Write experience bullets using the same language employers search for: “print-ready artwork”, “web-optimised exports”, “brand guideline compliance”, and “campaign deliverables”. For example, one bullet can state that you built a cohesive brand identity system in Illustrator, then converted it into InDesign templates for brochures and reports. Add a second bullet describing how you produced digital campaign assets for social using Photoshop layers and exported in appropriate formats for fast publishing. Include measurable outcomes such as turnaround time (e.g., “reduced revisions by ~20% using structured handover files and named layers”).

When describing motion or interactive work, be specific about the software and the deliverable type. If you create short animations, mention After Effects for motion graphics and define what you delivered (for example “animated logo stings for video intros” or “30-second social reels”). If the role is more UI-driven, mention Figma components, layout grids, and responsive constraints, not just “UI design”. This specificity improves ATS alignment while also helping recruiters understand how you contribute across multiple production channels.

Design craft proof: typography, colour management and pre-press readiness

Recruiters look for evidence that your aesthetics are production-ready, not just visually appealing. Add a “Design Craft” subsection covering typography choices, hierarchy, and layout discipline, and name relevant tools used to implement that craft in Adobe InDesign and Illustrator. Include your approach to colour management, such as using ICC profiles and maintaining consistent branding across digital and print outputs. If you work with print, explicitly state your pre-press habits (for instance checking bleeds, keeping safe margins, and producing press-ready PDFs).
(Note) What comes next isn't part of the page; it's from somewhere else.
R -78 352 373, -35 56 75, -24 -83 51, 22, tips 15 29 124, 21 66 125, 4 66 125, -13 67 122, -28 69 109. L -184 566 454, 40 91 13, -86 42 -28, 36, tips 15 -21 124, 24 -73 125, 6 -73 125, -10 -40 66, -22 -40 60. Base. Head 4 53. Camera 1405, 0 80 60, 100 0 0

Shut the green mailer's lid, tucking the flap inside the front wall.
Where appropriate, reference how you collaborate through files and handover. For example, mention layer naming conventions, organised asset libraries, and exporting web assets from Photoshop with the right resolution and compression settings. If your work feeds developers, note that you prepare assets for handoff, such as exporting SVGs/icons from Illustrator or providing design specs from Figma with documented measurements. These practical details signal professional maturity, which is especially valuable when employers use ATS keywords to screen for “workflow” and “production capability”.